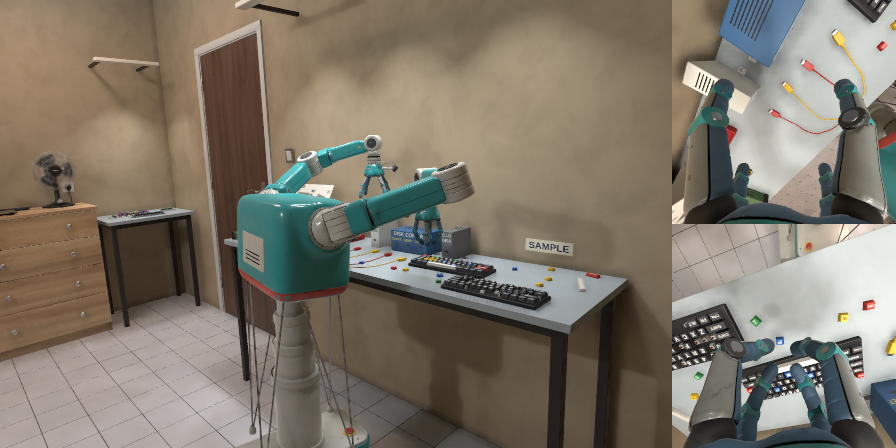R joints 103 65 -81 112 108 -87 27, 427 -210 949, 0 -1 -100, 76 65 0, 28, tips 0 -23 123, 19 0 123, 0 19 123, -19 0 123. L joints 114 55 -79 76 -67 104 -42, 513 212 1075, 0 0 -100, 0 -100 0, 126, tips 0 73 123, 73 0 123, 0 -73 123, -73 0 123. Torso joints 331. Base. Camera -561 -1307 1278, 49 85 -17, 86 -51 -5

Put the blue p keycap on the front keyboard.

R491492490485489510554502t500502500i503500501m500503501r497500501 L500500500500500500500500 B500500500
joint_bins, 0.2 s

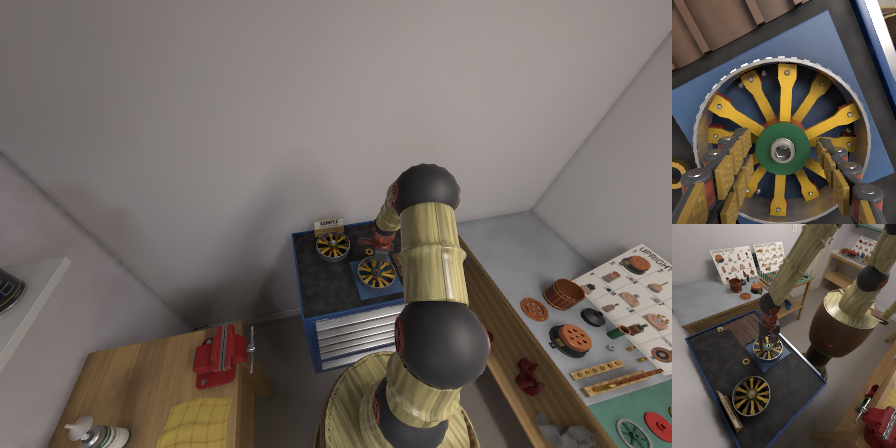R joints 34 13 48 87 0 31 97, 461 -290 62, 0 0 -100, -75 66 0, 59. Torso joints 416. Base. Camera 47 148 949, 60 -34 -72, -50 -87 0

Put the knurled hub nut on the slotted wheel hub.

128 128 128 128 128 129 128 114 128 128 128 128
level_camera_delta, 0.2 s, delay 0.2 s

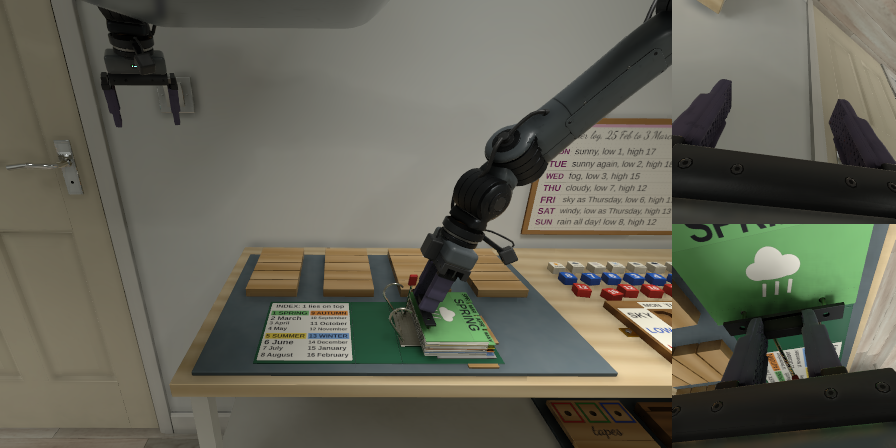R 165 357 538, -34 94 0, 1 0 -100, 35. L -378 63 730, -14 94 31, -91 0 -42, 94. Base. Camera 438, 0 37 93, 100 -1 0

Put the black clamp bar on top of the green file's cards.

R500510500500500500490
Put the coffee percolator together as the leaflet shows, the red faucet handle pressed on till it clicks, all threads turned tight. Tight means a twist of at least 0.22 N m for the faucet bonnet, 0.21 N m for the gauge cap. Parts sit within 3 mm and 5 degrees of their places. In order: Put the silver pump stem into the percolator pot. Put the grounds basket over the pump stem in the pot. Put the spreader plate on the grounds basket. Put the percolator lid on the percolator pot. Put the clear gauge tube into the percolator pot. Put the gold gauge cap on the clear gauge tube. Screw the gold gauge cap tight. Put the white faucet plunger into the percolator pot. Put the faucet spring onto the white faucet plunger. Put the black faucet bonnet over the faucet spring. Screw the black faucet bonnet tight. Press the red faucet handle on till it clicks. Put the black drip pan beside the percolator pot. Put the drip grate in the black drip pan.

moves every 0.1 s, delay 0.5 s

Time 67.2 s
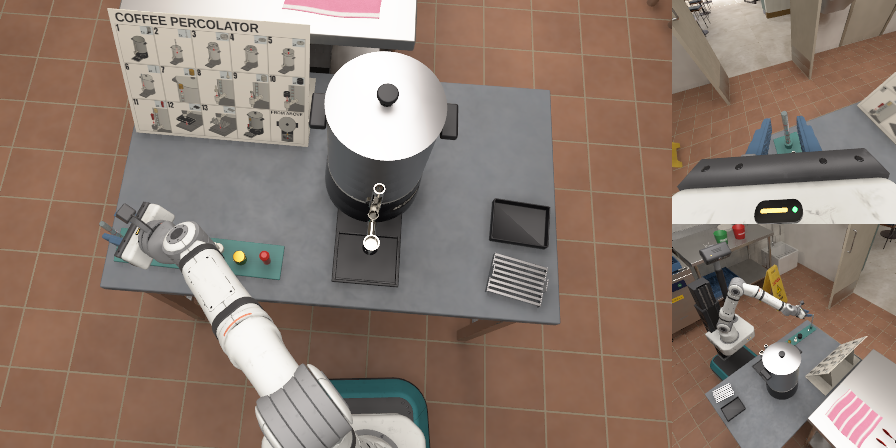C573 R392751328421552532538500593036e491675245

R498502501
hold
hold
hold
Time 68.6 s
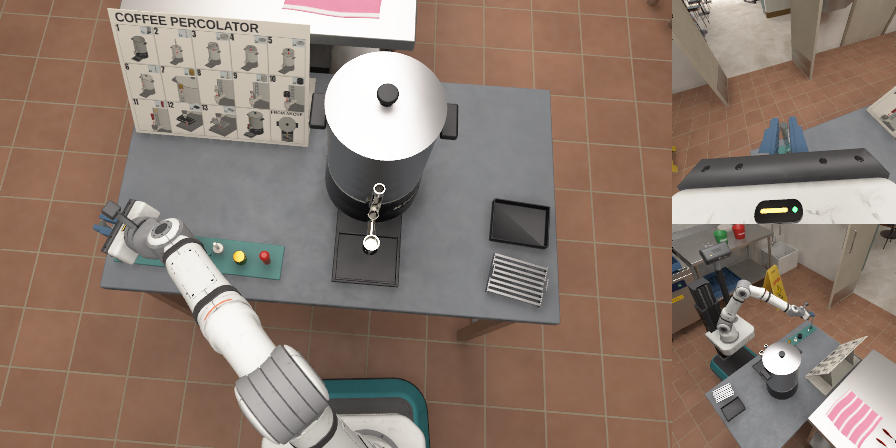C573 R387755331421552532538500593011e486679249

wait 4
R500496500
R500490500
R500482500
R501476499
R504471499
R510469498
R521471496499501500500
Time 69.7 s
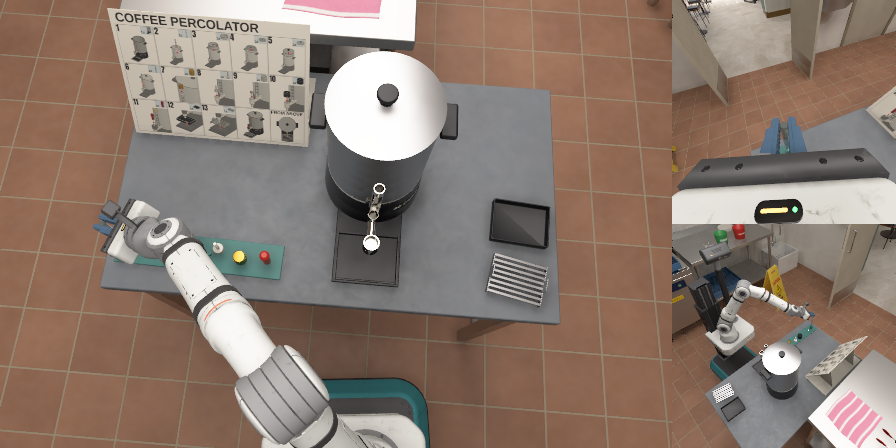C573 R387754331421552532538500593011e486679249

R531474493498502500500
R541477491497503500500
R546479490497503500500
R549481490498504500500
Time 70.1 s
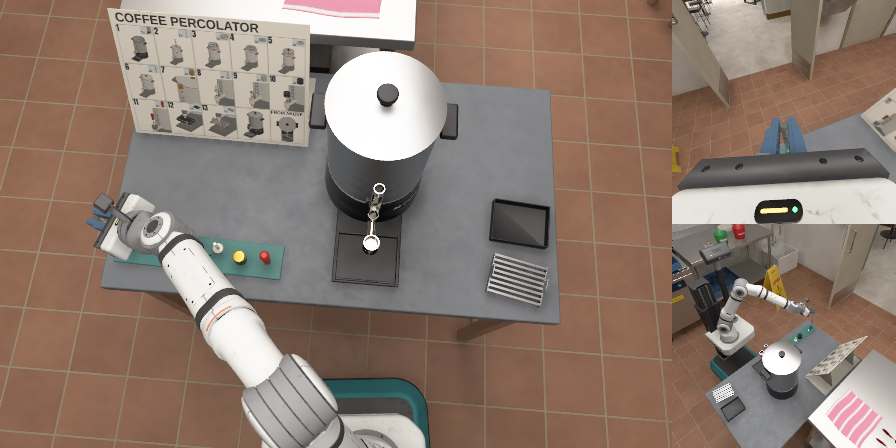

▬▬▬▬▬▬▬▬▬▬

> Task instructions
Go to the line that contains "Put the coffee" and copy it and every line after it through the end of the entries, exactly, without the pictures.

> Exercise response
Put the coffee percolator together as the leaflet shows, the red faucet handle pressed on till it clicks, all threads turned tight. Tight means a twist of at least 0.22 N m for the faucet bonnet, 0.21 N m for the gauge cap. Parts sit within 3 mm and 5 degrees of their places. In order: Put the silver pump stem into the percolator pot. Put the grounds basket over the pump stem in the pot. Put the spreader plate on the grounds basket. Put the percolator lid on the percolator pot. Put the clear gauge tube into the percolator pot. Put the gold gauge cap on the clear gauge tube. Screw the gold gauge cap tight. Put the white faucet plunger into the percolator pot. Put the faucet spring onto the white faucet plunger. Put the black faucet bonnet over the faucet spring. Screw the black faucet bonnet tight. Press the red faucet handle on till it clicks. Put the black drip pan beside the percolator pot. Put the drip grate in the black drip pan.

moves every 0.1 s, delay 0.5 s

Time 67.2 s
C573 R392751328421552532538500593036e491675245

R498502501
hold
hold
hold
Time 68.6 s
C573 R387755331421552532538500593011e486679249

wait 4
R500496500
R500490500
R500482500
R501476499
R504471499
R510469498
R521471496499501500500
Time 69.7 s
C573 R387754331421552532538500593011e486679249

R531474493498502500500
R541477491497503500500
R546479490497503500500
R549481490498504500500
Time 70.1 s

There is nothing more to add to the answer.